The discovery that I'd had entered John Endecott on my family tree and not recognized his
historical significance was when I first had the thought that maybe I'm doing this the wrong
way somehow. I spent a lot of time on the Ellingwoods, which I do not regret, and when I found those stories about other ancestors I got lost in them and wrote long blogpost series
about them, such as the one about the Newbury Church struggle. Should I have just done a
few short general posts on them and moved on up the family tree? Do I spend too much time researching some families at the expense of others? I suppose my interest in history is to blame. If I find one of my ancestors was involved in something I want to know more about it.

Does this make me a family historian instead of a genealogist, or is there really no difference between the two labels?

Ah well. Too late to turn back now. I'm well and truly hooked on stories that fill in the years between births, marriages, and deaths.

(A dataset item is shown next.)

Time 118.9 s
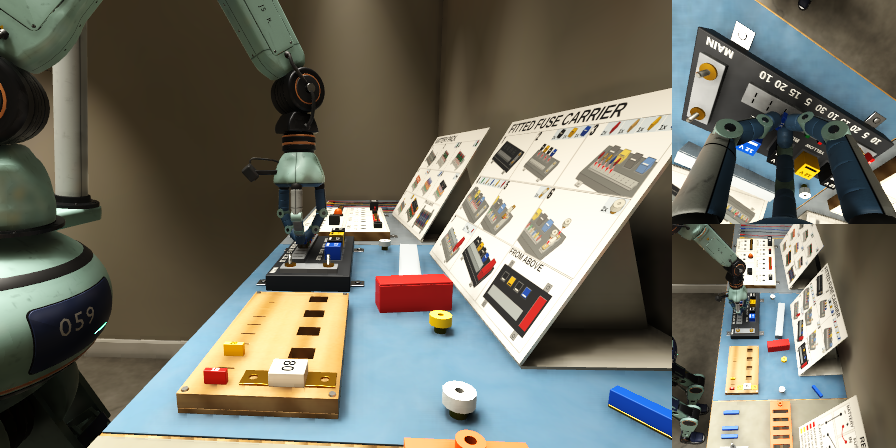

And I still can't believe I didn't make the Endecott connection the first time.

   

2 comments:

L Smith said...

I think my approach is similar to yours. The historical importance of a person in my tree is of greater interest than having a full list of descendants with corresponding exact event dates. (I want those, too, but I enjoy the historical context.)
I consider genealogy to be a hobby mostly for my own enjoyment. I hope that the results of my research are of interest to others, but for now I follow whatever path interests me at the moment.

Cousin Russ said...

Mr West,

Totally agree with you. I am finding more fun working on the DASH between the dates. Then trying to put that Dash into historical context.

Just returned from a Civil War Battlefield, where +DearMYRTLE, Mr Myrt, Patti and I put some meat into the dashes of several family members. Three of the four people we found were in the same battle on the same hill on the same day. My TWO were on different sides. When we got home Patti found that she also had an member of her family tree and we stood at his statue on Little Round Top.

Of course, having Mr Myrt help guide the military angle of Gettysburg was a real bonus.

Yup, it's the Dash that has become more important, and it doesn't matter whose dash we work on.